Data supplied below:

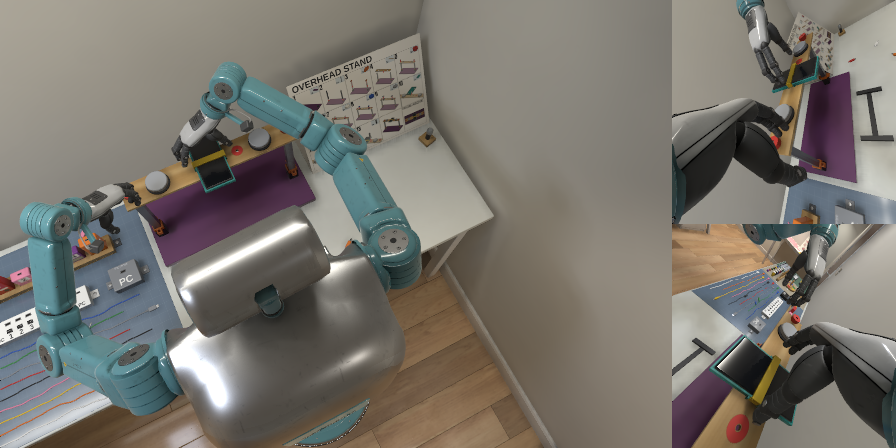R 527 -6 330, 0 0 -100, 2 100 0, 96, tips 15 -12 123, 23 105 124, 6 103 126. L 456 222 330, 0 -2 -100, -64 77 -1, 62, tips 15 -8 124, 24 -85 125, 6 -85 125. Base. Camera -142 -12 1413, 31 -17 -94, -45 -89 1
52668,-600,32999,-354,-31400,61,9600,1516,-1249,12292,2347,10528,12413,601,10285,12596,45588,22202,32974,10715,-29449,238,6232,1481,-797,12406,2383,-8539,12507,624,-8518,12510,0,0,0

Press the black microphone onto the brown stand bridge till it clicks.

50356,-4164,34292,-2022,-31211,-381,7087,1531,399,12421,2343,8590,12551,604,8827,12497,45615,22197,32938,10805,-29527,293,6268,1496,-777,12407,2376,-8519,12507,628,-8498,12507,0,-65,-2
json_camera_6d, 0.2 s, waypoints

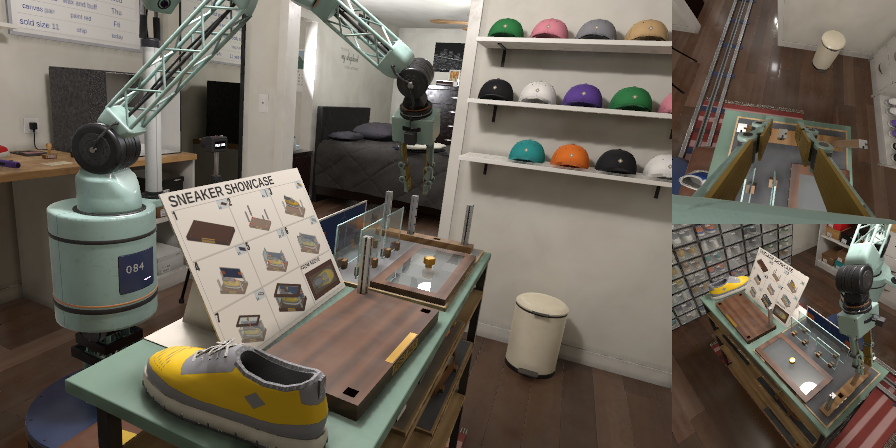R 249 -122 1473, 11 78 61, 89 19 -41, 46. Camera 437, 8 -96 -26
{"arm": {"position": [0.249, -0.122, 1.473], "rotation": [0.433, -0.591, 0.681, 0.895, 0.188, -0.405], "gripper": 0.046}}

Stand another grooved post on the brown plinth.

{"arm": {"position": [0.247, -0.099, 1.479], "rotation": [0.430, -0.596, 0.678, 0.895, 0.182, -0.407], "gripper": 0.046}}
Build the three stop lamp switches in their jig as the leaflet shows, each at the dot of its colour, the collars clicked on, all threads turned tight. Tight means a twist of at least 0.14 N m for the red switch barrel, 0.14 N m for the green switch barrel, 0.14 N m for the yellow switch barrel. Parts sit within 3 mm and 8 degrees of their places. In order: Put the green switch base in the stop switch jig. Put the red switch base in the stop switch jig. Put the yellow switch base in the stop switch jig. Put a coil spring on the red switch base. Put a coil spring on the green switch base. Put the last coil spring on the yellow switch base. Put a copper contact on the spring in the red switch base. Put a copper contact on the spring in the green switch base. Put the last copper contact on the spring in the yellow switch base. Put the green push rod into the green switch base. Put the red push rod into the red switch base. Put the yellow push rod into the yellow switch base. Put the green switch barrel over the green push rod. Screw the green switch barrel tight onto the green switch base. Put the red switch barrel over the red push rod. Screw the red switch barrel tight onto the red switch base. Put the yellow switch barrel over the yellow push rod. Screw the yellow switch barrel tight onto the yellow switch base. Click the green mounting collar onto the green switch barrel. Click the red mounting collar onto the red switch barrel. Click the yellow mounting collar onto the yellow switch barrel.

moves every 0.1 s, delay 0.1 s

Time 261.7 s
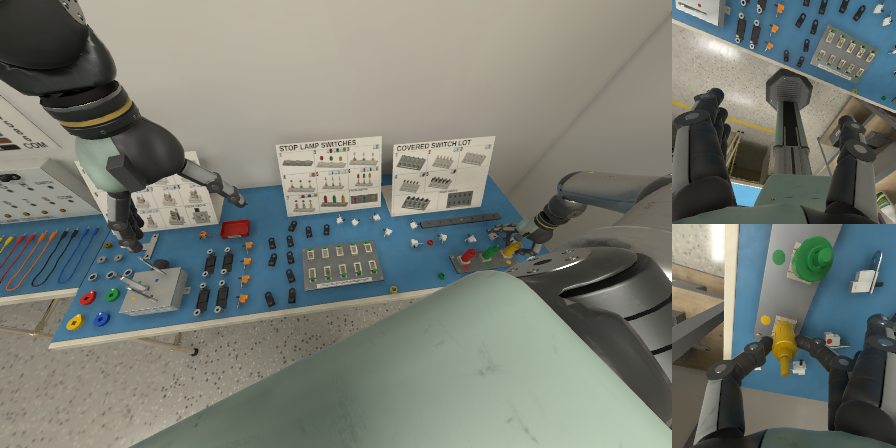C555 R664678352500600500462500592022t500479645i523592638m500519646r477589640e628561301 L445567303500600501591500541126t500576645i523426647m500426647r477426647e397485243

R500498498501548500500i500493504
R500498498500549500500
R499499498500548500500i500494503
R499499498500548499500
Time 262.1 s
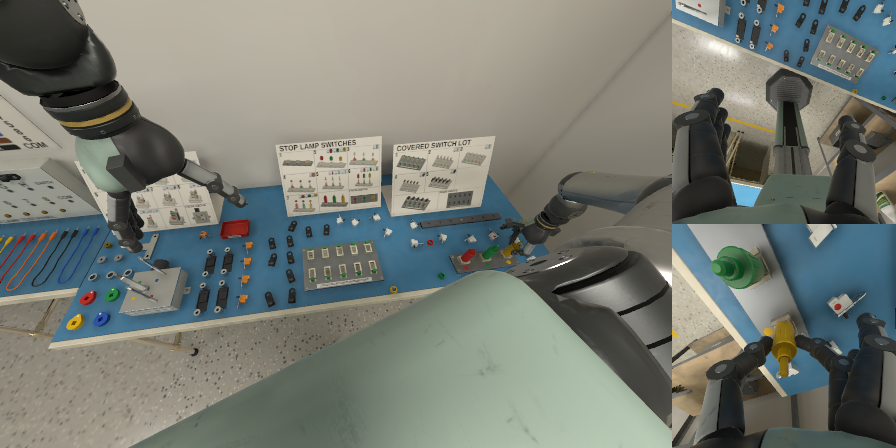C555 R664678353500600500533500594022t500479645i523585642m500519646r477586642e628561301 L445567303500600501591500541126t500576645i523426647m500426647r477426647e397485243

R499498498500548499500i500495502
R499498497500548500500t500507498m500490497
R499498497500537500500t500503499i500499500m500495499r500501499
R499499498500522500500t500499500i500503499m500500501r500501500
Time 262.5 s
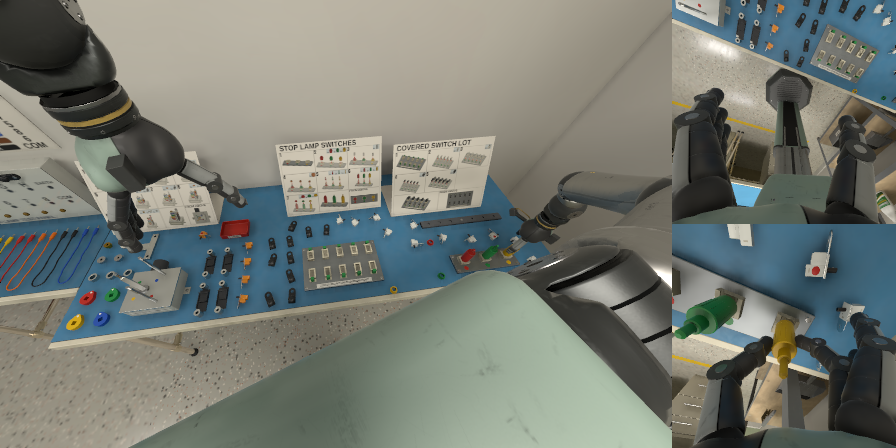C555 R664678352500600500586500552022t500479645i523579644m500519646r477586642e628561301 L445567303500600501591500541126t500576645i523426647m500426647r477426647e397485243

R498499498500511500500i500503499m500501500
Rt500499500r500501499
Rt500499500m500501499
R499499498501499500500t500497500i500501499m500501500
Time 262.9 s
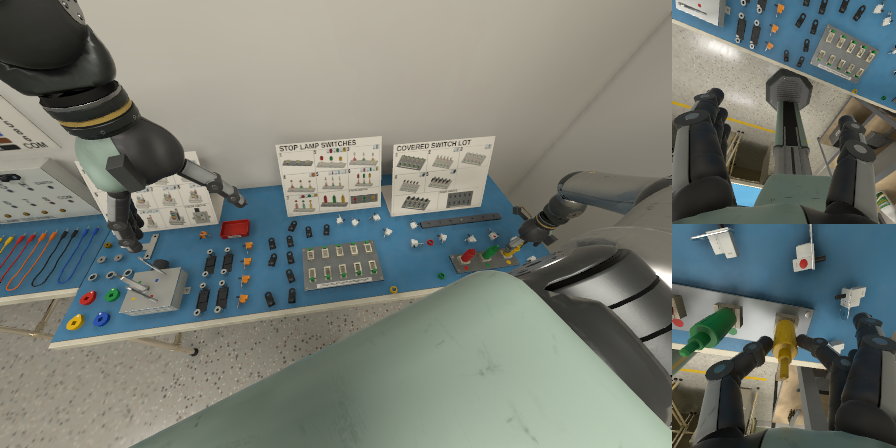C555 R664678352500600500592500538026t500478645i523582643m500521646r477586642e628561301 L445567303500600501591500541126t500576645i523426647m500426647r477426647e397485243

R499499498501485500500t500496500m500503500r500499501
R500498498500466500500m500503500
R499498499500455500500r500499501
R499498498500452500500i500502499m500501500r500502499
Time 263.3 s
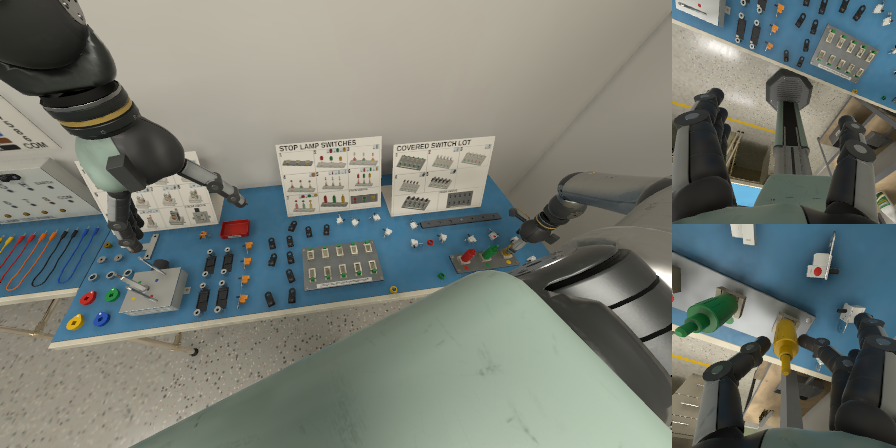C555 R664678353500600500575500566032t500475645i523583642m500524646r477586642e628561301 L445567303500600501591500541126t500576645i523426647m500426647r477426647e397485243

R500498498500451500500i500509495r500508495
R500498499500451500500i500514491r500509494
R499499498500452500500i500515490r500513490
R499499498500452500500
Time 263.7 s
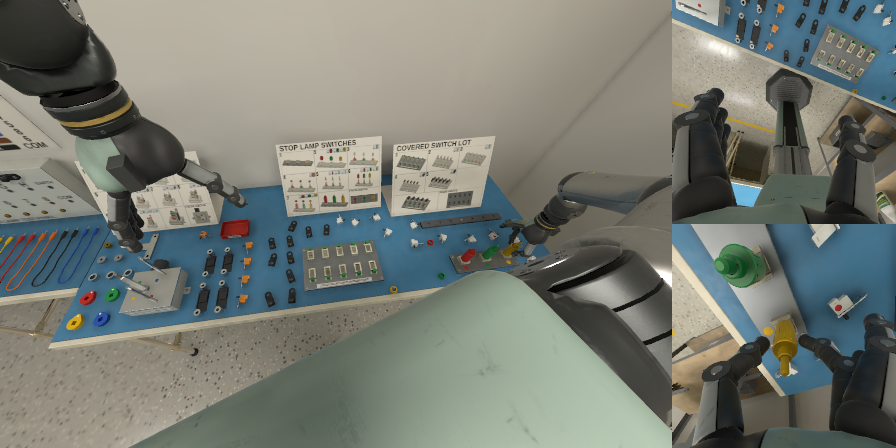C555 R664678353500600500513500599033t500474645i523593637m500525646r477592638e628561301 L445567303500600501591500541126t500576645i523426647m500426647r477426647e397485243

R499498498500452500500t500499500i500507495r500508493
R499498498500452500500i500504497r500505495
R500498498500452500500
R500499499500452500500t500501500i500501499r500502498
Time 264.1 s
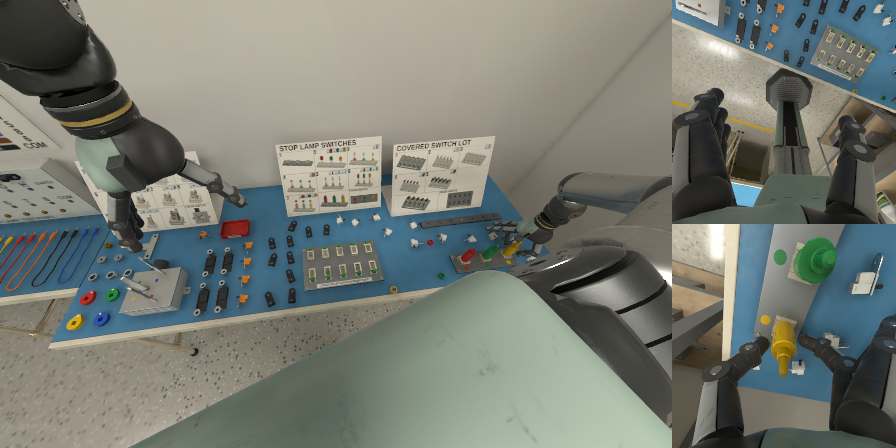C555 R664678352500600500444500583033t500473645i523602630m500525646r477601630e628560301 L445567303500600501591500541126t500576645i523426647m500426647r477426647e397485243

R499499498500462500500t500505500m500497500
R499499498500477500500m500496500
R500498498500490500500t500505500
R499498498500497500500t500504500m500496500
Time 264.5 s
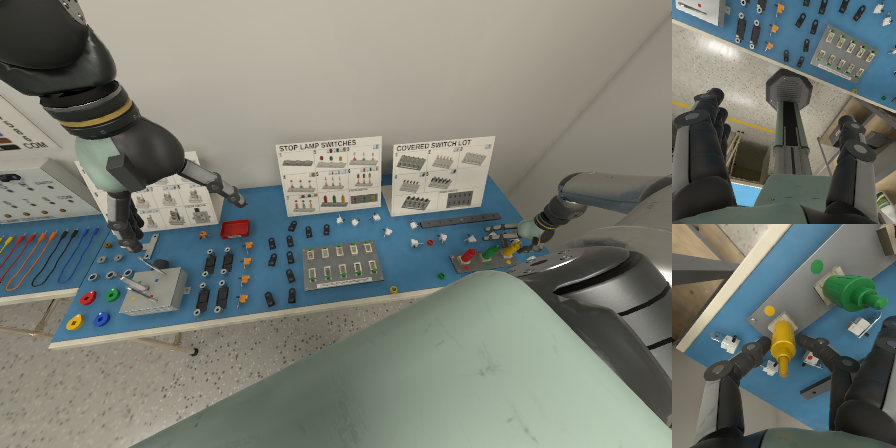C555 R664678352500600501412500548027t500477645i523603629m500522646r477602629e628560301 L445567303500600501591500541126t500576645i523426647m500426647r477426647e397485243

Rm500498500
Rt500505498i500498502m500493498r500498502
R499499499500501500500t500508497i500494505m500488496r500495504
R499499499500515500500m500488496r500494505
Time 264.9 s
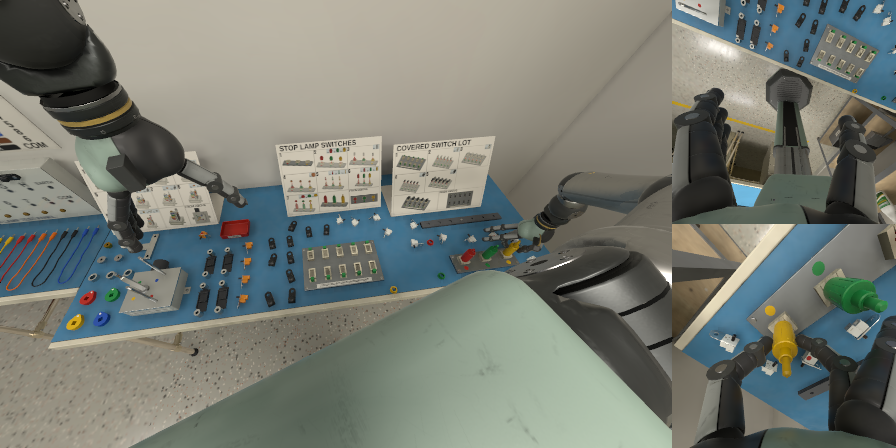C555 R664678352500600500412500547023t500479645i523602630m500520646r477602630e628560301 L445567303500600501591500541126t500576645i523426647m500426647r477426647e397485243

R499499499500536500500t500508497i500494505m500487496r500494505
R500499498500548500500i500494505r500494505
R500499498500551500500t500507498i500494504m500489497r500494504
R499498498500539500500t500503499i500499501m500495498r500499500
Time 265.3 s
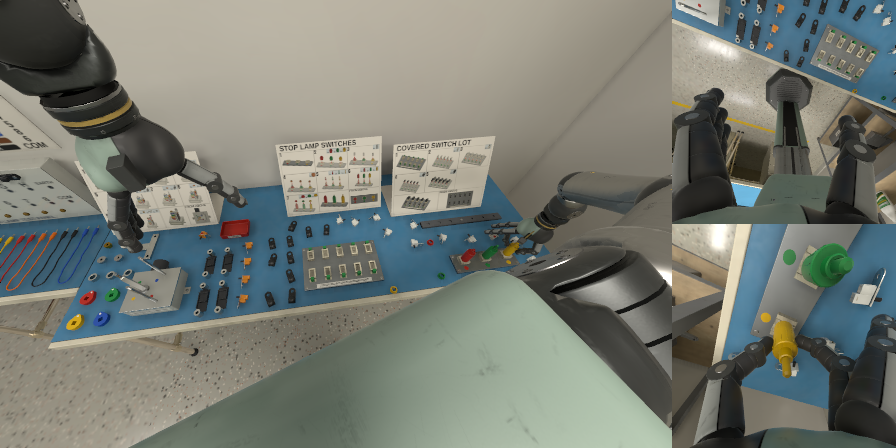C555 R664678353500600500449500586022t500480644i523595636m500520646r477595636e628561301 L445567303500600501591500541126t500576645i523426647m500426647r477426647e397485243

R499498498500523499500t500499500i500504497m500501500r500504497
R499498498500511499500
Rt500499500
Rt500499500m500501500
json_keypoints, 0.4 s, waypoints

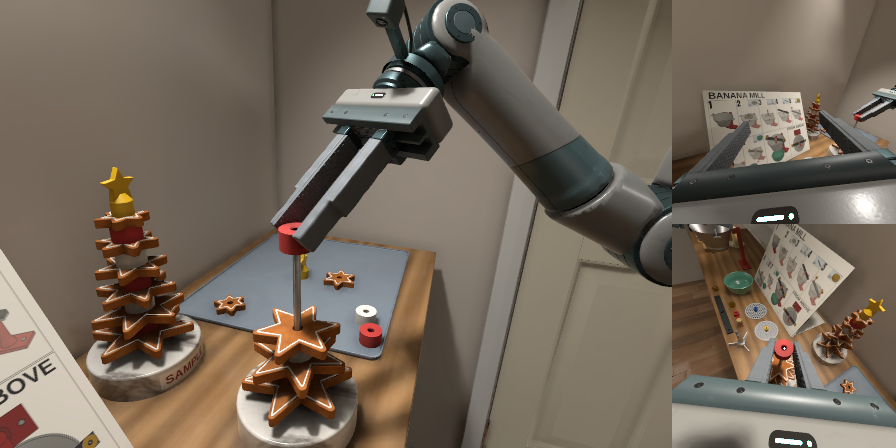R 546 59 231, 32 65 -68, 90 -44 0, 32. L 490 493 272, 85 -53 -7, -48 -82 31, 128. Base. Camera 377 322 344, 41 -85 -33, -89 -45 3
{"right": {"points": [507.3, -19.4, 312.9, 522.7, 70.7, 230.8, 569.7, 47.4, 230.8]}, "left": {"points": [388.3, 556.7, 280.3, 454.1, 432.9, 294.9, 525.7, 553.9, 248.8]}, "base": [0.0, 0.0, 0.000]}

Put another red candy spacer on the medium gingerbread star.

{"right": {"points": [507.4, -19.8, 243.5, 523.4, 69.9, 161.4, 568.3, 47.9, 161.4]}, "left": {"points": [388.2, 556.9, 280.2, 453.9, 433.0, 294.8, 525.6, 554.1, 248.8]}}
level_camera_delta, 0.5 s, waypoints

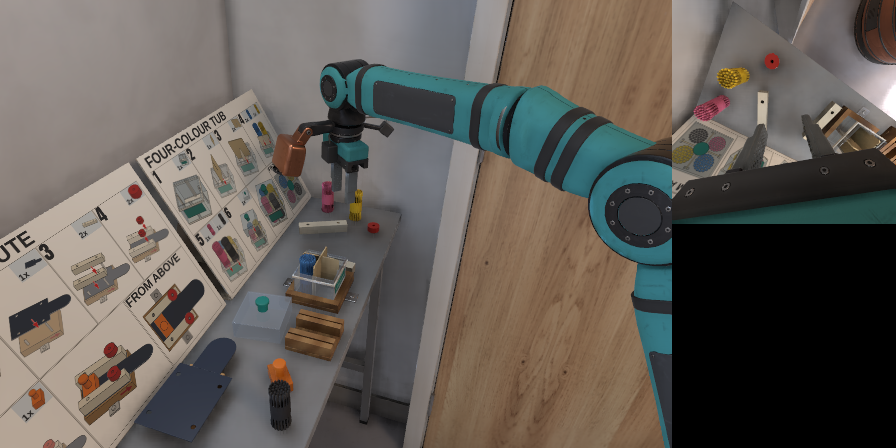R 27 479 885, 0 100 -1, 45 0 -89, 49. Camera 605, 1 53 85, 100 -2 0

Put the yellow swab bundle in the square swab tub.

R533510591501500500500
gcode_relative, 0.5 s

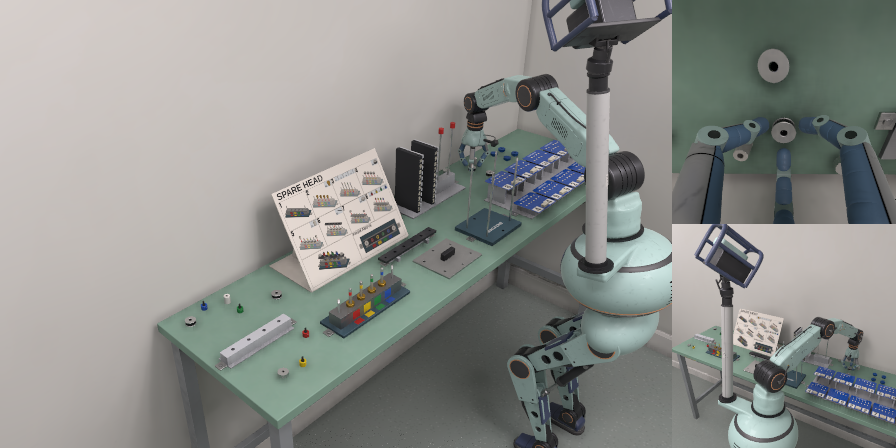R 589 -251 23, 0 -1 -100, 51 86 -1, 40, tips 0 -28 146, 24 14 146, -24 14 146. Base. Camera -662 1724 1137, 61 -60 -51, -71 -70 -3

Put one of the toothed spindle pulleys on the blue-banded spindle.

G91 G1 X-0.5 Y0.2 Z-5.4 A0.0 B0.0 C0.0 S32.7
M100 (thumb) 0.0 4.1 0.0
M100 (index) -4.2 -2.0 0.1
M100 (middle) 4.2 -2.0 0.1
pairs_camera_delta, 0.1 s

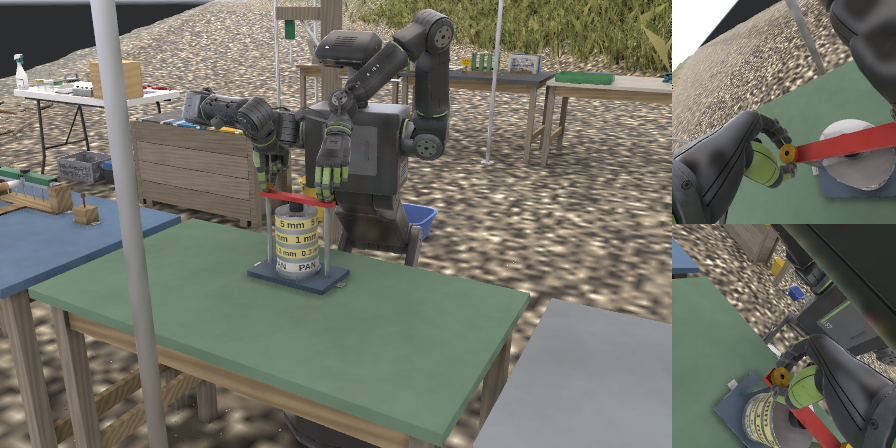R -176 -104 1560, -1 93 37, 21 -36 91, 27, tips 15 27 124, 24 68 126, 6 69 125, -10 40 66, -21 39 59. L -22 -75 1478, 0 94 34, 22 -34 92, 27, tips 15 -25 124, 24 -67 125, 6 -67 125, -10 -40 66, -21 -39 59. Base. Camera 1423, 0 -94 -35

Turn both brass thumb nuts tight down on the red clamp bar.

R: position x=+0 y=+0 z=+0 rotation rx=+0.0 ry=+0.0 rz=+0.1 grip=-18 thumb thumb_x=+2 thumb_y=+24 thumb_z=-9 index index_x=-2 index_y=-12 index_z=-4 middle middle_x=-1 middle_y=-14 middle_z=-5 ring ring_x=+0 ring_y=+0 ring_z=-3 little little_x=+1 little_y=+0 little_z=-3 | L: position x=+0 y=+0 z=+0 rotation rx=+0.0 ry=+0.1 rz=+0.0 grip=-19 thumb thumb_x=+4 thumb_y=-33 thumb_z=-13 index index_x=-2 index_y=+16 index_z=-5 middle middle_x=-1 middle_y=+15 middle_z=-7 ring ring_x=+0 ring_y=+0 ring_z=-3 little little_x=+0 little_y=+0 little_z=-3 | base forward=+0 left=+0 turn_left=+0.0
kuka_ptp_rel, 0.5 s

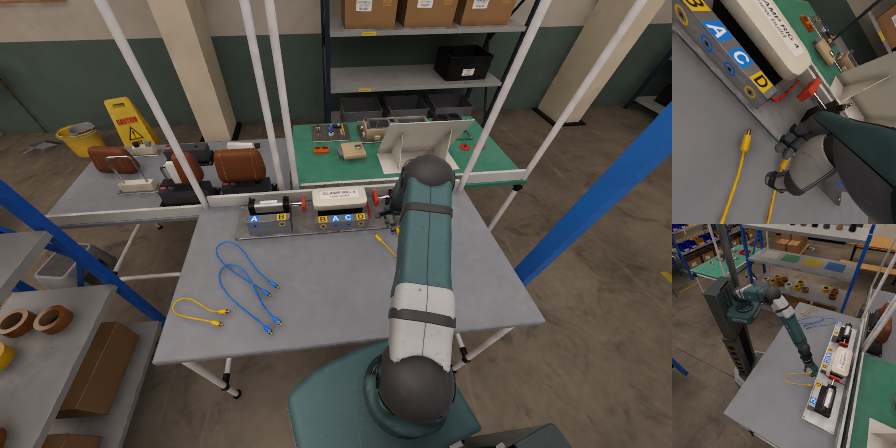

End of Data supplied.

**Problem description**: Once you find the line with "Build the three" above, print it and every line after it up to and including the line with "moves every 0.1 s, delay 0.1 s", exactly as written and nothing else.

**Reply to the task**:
Build the three stop lamp switches in their jig as the leaflet shows, each at the dot of its colour, the collars clicked on, all threads turned tight. Tight means a twist of at least 0.14 N m for the red switch barrel, 0.14 N m for the green switch barrel, 0.14 N m for the yellow switch barrel. Parts sit within 3 mm and 8 degrees of their places. In order: Put the green switch base in the stop switch jig. Put the red switch base in the stop switch jig. Put the yellow switch base in the stop switch jig. Put a coil spring on the red switch base. Put a coil spring on the green switch base. Put the last coil spring on the yellow switch base. Put a copper contact on the spring in the red switch base. Put a copper contact on the spring in the green switch base. Put the last copper contact on the spring in the yellow switch base. Put the green push rod into the green switch base. Put the red push rod into the red switch base. Put the yellow push rod into the yellow switch base. Put the green switch barrel over the green push rod. Screw the green switch barrel tight onto the green switch base. Put the red switch barrel over the red push rod. Screw the red switch barrel tight onto the red switch base. Put the yellow switch barrel over the yellow push rod. Screw the yellow switch barrel tight onto the yellow switch base. Click the green mounting collar onto the green switch barrel. Click the red mounting collar onto the red switch barrel. Click the yellow mounting collar onto the yellow switch barrel.

moves every 0.1 s, delay 0.1 s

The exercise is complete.